Veruca Salt Returns
Maxim speaks with the newly-reformed alternative mainstay.
All things must end: a job, a relationship, a band. It doesn’t matter what it is—everything runs its course, punctuated by a beginning, a hopefully triumphant middle, and eventually, an inevitable end.
Sometimes, though, when that end is too abrupt, or a thing has crashed and burned before its time, you get a chance for a happier coda. Such is the case with the comeback of Veruca Salt, the 90s alt rockers out with a new record, Ghost Notes, on July 10.
Recorded last year, Ghost Notes features the original Veruca Salt lineup and marks the band’s first release since 1997’s Eight Arms to Hold You. Nina Gordon and Louise Post chatted with Maxim about how the new collection of tunes came about and what it was like to make music together again.
What was the motivation in wanting to get the original lineup together again. How did this come together?
Louise: “None of us expected this to happen. This has been a total surprise to all of us. We hadn’t seen each other … it had been 14 whole years. What sparked that first meeting was Nina suddenly feeling a pang of wanting to sing together again. She was looking at the lineup at Coachella in 2012. She saw Mazzy Star had reunited, and it bugged her that we weren’t together and that it was time to get back together and in some capacity play music.
She actually emailed me, and we started over coffee. That escalated to dinner. We caught up, there were tears, apologies—it was just a meeting of two friends who really loved one another who’d parted acrimoniously years before, and by the time we met again, we were so eager to make music again.
The guys (Steve Lack and Jim Shapiro) both live outside L.A., but they were both in L.A. in August of that summer, and we all had dinner together. And as soon as Nina and I started sitting down and playing old songs together again, we both knew there was more to be written, that we needed to pick up where we left off. In 2012, that’s when the ball started rolling.
What did it feel like to do this, to get back together again? Was it easy? Did It feel natural?
Louise: It felt perfectly natural to play music together again. It was sort of like a dream at first. I would just close my eyes then look back up and hear Jim playing drums, Steve next to me, sometimes I’d hear Nina seeing, and it felt like we might be back in the 90s again—then I look over and realize, wow, it’s modern day. It was so fun and meaningful. The only reason to make (the new record) was if it was making sense to us. If the songs were turning out and if we were excited enough to write them—and we were excited about what was coming out of us.
Were you guys conscious of wanting to take fans somewhere new or on recapturing any of your familiar sound from the past?
Nina:We’d tried to do what came naturally to us. There were times we held back from certain sounds that we perceived as a little retro or as a step backwards in time. We really just did what sounded right to us in the studio. It wasn’t a conscious effort to embrace or reject anything in particular, it was an attempt to do this organically in the studio after all these years.
Has the way you guys write together changed?
Nina: It varied, truthfully. For some songs, Louise would bring in a fully formed song or part of a song.
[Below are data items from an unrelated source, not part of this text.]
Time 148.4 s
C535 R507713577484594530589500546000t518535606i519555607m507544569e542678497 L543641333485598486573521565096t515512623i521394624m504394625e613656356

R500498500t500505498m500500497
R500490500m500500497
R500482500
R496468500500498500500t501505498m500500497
I would do the same. We would just kind of kick it back and forth a little. Some songs we wrote all four us in room. In the past, Louise and I wrote our songs individually. One of the things we realized is when you’re in your twenties, you take things really serious, and every little piece of poetry you write is this precious, precious object and you kind of don’t really want anyone messing with it.
Is there a plan for the band at the moment? Do you guys hope to keep playing shows, maybe indefinitely, maybe even record more?
Nina: It’s really about enjoying the moment. We take it seriously. We’re super proud of the album we made, and it re-awakened this bond and this partnership. So we definitely will make music together. This can’t be the end. I think we recognize how special this partnership is. We have lots more to say.